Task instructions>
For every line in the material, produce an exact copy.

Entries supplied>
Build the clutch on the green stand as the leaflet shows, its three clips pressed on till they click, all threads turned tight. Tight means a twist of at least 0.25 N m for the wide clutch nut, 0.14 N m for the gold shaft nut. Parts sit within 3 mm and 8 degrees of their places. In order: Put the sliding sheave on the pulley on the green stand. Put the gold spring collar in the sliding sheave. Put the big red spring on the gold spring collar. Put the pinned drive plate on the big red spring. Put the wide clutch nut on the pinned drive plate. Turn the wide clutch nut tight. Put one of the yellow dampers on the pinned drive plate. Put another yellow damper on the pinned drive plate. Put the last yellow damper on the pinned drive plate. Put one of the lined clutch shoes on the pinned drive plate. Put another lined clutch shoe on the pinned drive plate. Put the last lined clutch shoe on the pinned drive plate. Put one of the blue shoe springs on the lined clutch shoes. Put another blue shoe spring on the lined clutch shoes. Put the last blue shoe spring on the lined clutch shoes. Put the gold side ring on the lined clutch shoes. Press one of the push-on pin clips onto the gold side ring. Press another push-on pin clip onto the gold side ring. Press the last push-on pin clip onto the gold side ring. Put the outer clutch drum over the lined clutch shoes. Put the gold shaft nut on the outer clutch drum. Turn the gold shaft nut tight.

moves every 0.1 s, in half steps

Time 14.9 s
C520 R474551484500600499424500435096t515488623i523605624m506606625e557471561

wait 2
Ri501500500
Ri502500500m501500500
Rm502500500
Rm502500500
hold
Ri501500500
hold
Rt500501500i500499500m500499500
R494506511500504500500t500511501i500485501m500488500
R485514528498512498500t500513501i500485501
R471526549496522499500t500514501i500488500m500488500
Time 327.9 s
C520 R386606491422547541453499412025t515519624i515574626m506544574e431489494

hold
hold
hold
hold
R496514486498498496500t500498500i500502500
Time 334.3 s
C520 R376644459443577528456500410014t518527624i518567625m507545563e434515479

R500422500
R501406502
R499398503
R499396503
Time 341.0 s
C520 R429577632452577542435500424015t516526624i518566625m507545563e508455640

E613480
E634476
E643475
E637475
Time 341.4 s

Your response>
Build the clutch on the green stand as the leaflet shows, its three clips pressed on till they click, all threads turned tight. Tight means a twist of at least 0.25 N m for the wide clutch nut, 0.14 N m for the gold shaft nut. Parts sit within 3 mm and 8 degrees of their places. In order: Put the sliding sheave on the pulley on the green stand. Put the gold spring collar in the sliding sheave. Put the big red spring on the gold spring collar. Put the pinned drive plate on the big red spring. Put the wide clutch nut on the pinned drive plate. Turn the wide clutch nut tight. Put one of the yellow dampers on the pinned drive plate. Put another yellow damper on the pinned drive plate. Put the last yellow damper on the pinned drive plate. Put one of the lined clutch shoes on the pinned drive plate. Put another lined clutch shoe on the pinned drive plate. Put the last lined clutch shoe on the pinned drive plate. Put one of the blue shoe springs on the lined clutch shoes. Put another blue shoe spring on the lined clutch shoes. Put the last blue shoe spring on the lined clutch shoes. Put the gold side ring on the lined clutch shoes. Press one of the push-on pin clips onto the gold side ring. Press another push-on pin clip onto the gold side ring. Press the last push-on pin clip onto the gold side ring. Put the outer clutch drum over the lined clutch shoes. Put the gold shaft nut on the outer clutch drum. Turn the gold shaft nut tight.

moves every 0.1 s, in half steps

Time 14.9 s
C520 R474551484500600499424500435096t515488623i523605624m506606625e557471561

wait 2
Ri501500500
Ri502500500m501500500
Rm502500500
Rm502500500
hold
Ri501500500
hold
Rt500501500i500499500m500499500
R494506511500504500500t500511501i500485501m500488500
R485514528498512498500t500513501i500485501
R471526549496522499500t500514501i500488500m500488500
Time 327.9 s
C520 R386606491422547541453499412025t515519624i515574626m506544574e431489494

hold
hold
hold
hold
R496514486498498496500t500498500i500502500
Time 334.3 s
C520 R376644459443577528456500410014t518527624i518567625m507545563e434515479

R500422500
R501406502
R499398503
R499396503
Time 341.0 s
C520 R429577632452577542435500424015t516526624i518566625m507545563e508455640

E613480
E634476
E643475
E637475
Time 341.4 s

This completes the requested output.